Talk of behind-the-meter involvement for utilities like CPS often raises concerns among DER providers, who worry utilities will use their market power and existing consumer relationships to push them out of the market. But Gold-Williams rejected any concern of her utility monopolizing the behind-the-meter space in San Antonio.
“Monopolizing? My thought is we are serving,” she said. “We only want to do it in terms of ensuring that people have the best quality of power that they can get, but we don't look at it as an entitlement — we look at it as our ability to be helpful.”
“We're not coming up with all these products. We just need to partner with people who want to do that for our customers and that's our perspective.”
CPS Energy CEO Paula Gold-Williams
Far from pushing DER providers out of the space, Gold-Williams sees ample opportunity for third parties to work with the utility as it attempts to democratize access to energy technologies.
“We're not coming up with all these products,” she said. “We just need to partner with people who want to do that for our customers and that's our perspective.”

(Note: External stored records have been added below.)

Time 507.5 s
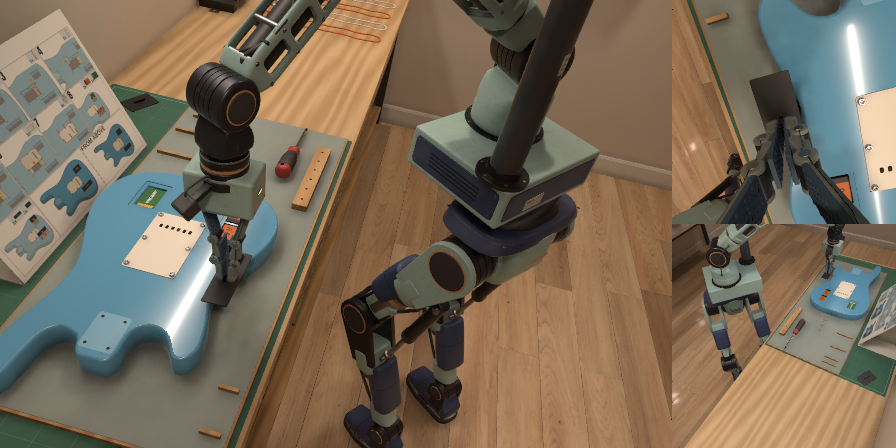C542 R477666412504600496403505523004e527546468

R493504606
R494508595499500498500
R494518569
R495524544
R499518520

Even so, the CPS CEO said there may be a more visible role for her utility to play going forward as it studies the grid impacts of distributed resources
“I definitely think that we are going to have to think about different ways to help,” she said. “And could that mean our ability to actually implant and label products and services? Absolutely.”
Bringing the smart city together
Going forward, Gold-Williams said CPS will continue to study where its power sector infrastructure could help advance other smart city goals. One possibility, she said, is to use sensors on the utility grid to help the city’s water company track leaks or gauge air pollution from non-utility sources, such as transportation.
“We look at it not just from the standpoint of the things that will make us just a better, efficient energy company,” she said, “but the different things that we can do that will enable other things that really will support the entire community.”
Though CPS’s load continues to grow 2-3% a year, Gold-Williams said efficiency improvements and DERs mean the utility likely won’t need to consider any new generation until at least the early 2020s.
“We're watching how technology is merging and we may even expand our energy efficiency and conservation programs or maybe there might be something brand new that we might do to control that in a meaningful way,” she said. “We could end up not having to make a decision until the late 2020s. When that happens, there are just a lot of options on the table.”
While her utility is not operationally different from an investor-owned utility, Gold-Williams said the municipal utility’s financial structure helps ensure investments are focused squarely on community needs, easing the integration with other smart city initiatives.
“Our ability to focus on solely what they need and meeting the needs of what our community wants is a different ball game,” she said. “Even the bondholders don't drive decisions; they just want to be paid. The decisions actually happen in our community. That's the difference."